One unexpected benefit of using Gemini’s API was its integration with Google’s Vertex AI for fine-tuning. JurisAI discovered that they could fine-tune Gemini 1.5 Pro on a dataset of 10,000 annotated legal documents—something that was prohibitively expensive with GPT-4’s fine-tuning API, which charges $8.10 per million tokens for training. The fine-tuned model improved clause extraction accuracy from 94 percent to 98.5 percent on their specific contract formats. They also leveraged Gemini’s grounding with Google Search to verify dates and party names against public records, reducing false positives in entity extraction. This combination of fine-tuning and grounding is a differentiator that few other providers offer in a single API package, though it does require developers to invest in MLOps for continuous model evaluation.
Pricing dynamics for the Gemini API in 2025 and 2026 have shifted considerably. Google introduced a tiered structure where Gemini 2.0 Flash costs $0.075 per million input tokens for text-only requests, but jumps to $0.45 per million input tokens for image processing. This is still cheaper than GPT-4o’s vision pricing of $2.50 per million input tokens, but more expensive than open-source alternatives like Qwen-VL, which can be self-hosted for near-zero marginal costs on GPU clusters. For JurisAI, the tradeoff was clear: pay the premium for Gemini’s accuracy on messy legal documents versus spending engineering time optimizing a self-hosted vision model. They calculated that even with Gemini’s higher per-token cost, the reduction in manual review hours saved them $120,000 annually in paralegal costs.

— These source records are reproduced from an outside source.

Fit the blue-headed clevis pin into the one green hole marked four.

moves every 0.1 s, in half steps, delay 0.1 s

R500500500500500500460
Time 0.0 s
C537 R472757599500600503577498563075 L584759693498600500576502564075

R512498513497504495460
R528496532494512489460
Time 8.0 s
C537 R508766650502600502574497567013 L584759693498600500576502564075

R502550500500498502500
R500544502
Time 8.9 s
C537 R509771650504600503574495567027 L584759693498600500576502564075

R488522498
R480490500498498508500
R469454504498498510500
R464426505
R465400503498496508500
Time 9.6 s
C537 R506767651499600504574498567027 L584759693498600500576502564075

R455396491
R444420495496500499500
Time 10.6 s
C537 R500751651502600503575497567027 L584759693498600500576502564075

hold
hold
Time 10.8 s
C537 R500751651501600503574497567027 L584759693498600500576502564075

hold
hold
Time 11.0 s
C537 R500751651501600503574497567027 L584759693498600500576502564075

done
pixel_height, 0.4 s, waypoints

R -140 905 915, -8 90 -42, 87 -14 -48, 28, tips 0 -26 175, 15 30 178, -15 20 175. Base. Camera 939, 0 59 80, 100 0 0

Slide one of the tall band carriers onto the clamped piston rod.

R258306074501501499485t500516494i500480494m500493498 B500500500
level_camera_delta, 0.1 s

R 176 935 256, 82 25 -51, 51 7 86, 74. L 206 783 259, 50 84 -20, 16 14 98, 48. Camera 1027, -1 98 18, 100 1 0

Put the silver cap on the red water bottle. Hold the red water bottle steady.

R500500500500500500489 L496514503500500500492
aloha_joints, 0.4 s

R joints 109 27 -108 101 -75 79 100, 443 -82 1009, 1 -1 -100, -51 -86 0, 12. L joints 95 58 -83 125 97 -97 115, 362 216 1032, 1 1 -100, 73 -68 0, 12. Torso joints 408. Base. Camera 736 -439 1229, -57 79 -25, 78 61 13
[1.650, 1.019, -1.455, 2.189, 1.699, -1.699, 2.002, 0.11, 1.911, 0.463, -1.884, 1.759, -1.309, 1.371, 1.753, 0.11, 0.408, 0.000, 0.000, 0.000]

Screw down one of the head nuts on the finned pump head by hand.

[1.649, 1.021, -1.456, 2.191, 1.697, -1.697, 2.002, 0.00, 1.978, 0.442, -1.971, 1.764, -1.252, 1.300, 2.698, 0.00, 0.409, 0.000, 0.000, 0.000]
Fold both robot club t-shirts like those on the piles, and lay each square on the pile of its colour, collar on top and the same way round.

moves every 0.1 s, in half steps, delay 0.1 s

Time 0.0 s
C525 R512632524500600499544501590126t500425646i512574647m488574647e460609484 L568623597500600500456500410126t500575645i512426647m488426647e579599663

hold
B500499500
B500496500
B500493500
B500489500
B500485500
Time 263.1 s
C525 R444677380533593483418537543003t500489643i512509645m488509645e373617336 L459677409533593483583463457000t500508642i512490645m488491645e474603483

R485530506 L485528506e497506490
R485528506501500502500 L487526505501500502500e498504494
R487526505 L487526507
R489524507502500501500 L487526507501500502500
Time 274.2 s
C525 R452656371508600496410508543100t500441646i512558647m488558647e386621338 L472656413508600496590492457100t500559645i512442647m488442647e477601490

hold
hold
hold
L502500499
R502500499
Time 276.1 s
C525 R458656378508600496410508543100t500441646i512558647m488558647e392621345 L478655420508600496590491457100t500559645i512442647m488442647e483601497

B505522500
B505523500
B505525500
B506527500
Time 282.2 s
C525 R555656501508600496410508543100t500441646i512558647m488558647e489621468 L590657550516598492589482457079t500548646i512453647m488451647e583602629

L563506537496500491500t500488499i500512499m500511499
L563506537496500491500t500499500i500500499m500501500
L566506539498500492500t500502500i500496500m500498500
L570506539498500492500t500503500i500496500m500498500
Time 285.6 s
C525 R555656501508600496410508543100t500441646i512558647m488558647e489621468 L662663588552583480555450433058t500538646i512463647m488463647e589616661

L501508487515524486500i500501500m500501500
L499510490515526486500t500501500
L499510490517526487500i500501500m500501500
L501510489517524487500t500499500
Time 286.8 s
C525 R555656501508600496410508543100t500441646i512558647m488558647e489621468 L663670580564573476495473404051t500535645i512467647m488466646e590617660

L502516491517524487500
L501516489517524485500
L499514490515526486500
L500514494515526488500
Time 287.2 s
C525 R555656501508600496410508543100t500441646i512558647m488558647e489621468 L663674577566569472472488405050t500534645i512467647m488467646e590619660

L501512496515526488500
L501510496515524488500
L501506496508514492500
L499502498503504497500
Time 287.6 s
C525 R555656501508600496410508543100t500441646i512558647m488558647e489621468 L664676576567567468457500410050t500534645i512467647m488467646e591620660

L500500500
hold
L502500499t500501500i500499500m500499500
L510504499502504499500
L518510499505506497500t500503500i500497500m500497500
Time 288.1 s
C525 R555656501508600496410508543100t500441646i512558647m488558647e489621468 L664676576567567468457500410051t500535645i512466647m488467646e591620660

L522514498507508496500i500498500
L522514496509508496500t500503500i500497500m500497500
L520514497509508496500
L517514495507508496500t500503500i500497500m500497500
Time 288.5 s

Looking ahead, the team is experimenting with Gemini’s streaming capabilities for real-time contract negotiation assistance. The API’s support for server-sent events allows them to stream generated clauses directly into a collaborative editor, with sub-200 millisecond time-to-first-token. They have also begun testing Gemini’s new audio input modality, which would allow lawyers to record verbal notes about a contract and have the model extract action items in real time. The key lesson from JurisAI’s journey is that the Gemini API is not a universal replacement for every AI task, but for multimodal-heavy workflows with structured data extraction, it delivers measurable ROI. Developers should audit their pipeline’s failure points on handwritten text, table parsing, and latency-sensitive tasks before committing to any single provider. The ecosystem now has enough mature players—Gemini, Claude, DeepSeek, and a growing array of API aggregators—that the smartest strategy is to design for defaults but build for fallbacks.